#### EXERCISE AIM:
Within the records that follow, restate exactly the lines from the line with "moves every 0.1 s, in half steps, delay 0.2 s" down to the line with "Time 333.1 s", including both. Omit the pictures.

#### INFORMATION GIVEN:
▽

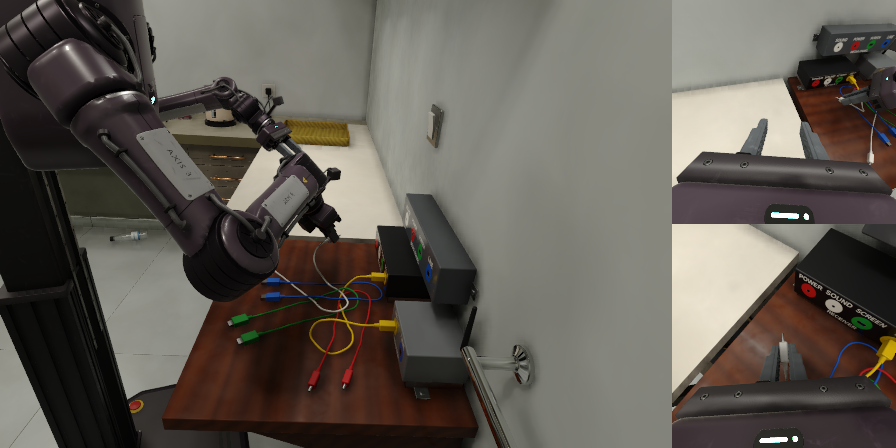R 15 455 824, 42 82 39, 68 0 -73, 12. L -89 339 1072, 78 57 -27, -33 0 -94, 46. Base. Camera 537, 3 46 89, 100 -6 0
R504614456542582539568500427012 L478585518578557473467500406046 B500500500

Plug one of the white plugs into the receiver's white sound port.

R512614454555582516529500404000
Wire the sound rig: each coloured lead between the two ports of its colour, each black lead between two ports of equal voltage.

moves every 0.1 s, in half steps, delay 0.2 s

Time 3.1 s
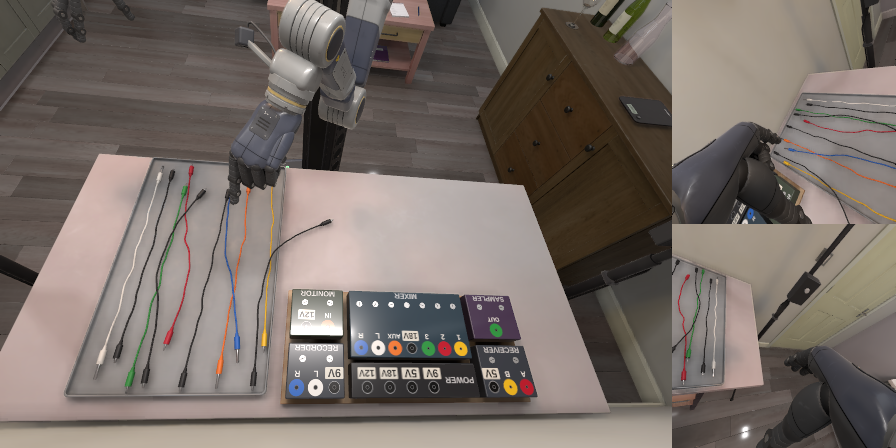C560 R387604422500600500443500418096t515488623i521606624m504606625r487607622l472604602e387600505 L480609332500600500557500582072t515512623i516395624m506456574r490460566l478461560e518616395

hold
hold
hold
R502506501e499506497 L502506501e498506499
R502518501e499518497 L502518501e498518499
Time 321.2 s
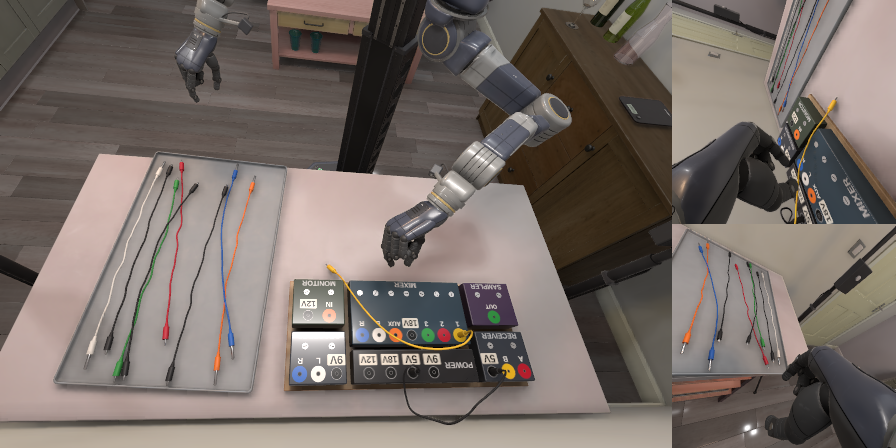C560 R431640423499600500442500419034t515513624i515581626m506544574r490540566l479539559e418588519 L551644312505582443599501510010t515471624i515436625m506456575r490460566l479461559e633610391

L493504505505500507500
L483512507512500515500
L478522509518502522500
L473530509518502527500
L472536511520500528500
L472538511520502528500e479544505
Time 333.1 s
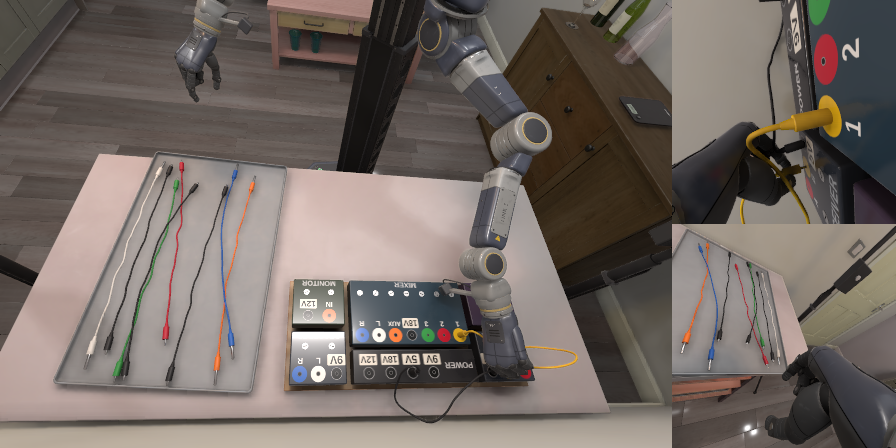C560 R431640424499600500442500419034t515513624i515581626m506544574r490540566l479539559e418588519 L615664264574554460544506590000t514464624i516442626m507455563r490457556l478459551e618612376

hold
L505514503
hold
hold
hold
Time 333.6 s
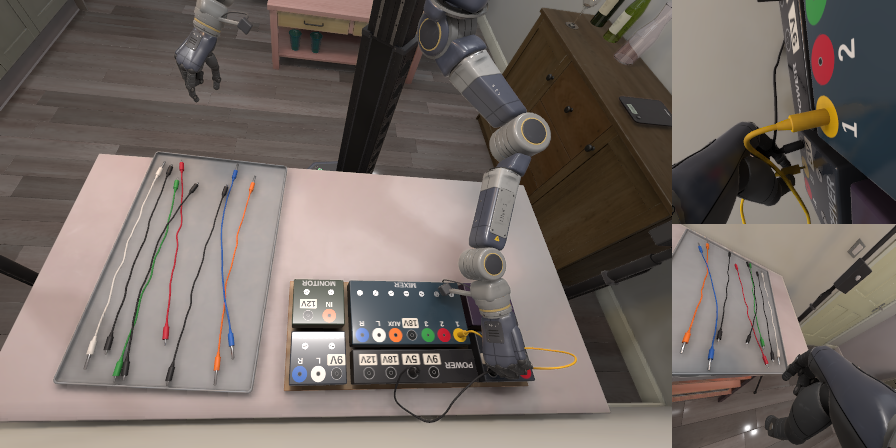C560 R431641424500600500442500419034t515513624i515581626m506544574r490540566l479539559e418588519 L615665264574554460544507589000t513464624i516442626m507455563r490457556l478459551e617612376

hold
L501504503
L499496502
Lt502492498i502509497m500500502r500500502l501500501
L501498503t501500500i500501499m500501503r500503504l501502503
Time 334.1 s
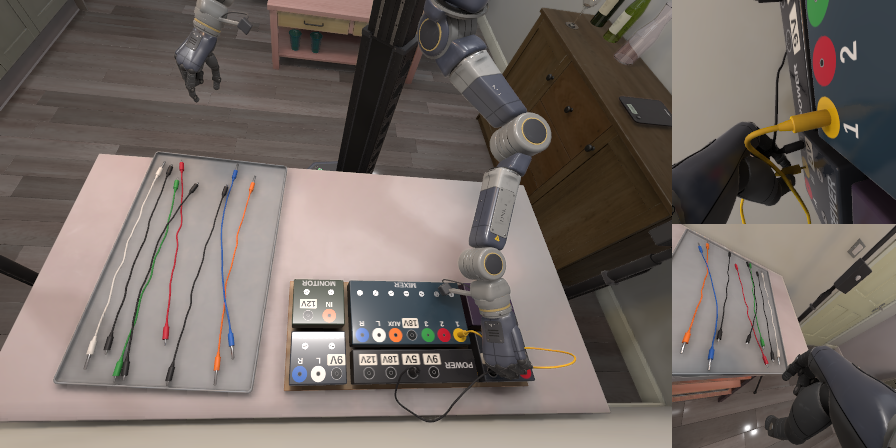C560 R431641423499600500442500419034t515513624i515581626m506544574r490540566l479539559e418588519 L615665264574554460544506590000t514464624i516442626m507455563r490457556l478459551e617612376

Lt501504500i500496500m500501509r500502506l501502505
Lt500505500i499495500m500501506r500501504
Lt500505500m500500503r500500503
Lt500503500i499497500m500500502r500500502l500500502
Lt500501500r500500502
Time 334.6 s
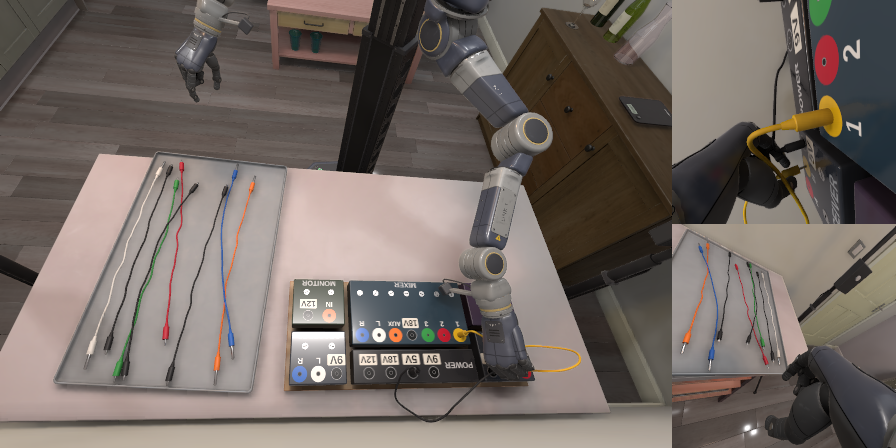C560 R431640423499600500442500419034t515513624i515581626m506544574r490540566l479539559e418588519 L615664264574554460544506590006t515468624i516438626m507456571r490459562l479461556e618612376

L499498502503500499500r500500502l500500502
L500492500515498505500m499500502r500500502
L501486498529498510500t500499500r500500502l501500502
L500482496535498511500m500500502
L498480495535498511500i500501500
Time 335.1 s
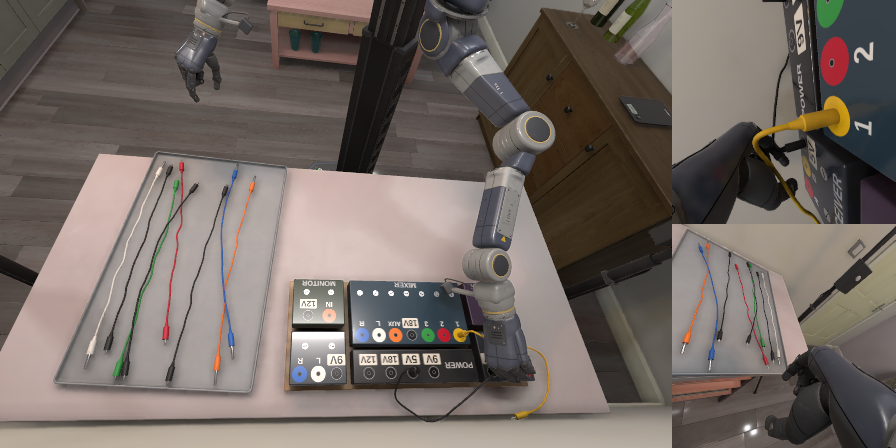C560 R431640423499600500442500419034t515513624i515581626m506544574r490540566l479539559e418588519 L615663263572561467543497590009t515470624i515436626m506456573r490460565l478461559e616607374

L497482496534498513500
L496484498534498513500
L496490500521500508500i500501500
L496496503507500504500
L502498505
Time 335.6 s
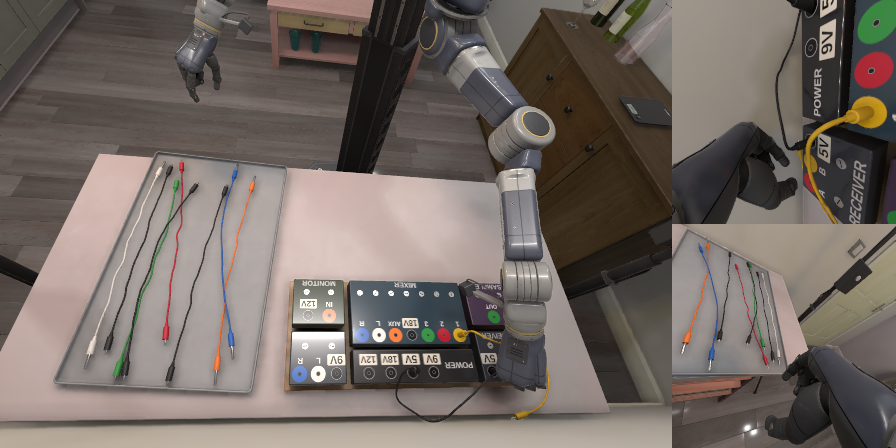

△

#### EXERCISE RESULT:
moves every 0.1 s, in half steps, delay 0.2 s

Time 3.1 s
C560 R387604422500600500443500418096t515488623i521606624m504606625r487607622l472604602e387600505 L480609332500600500557500582072t515512623i516395624m506456574r490460566l478461560e518616395

hold
hold
hold
R502506501e499506497 L502506501e498506499
R502518501e499518497 L502518501e498518499
Time 321.2 s
C560 R431640423499600500442500419034t515513624i515581626m506544574r490540566l479539559e418588519 L551644312505582443599501510010t515471624i515436625m506456575r490460566l479461559e633610391

L493504505505500507500
L483512507512500515500
L478522509518502522500
L473530509518502527500
L472536511520500528500
L472538511520502528500e479544505
Time 333.1 s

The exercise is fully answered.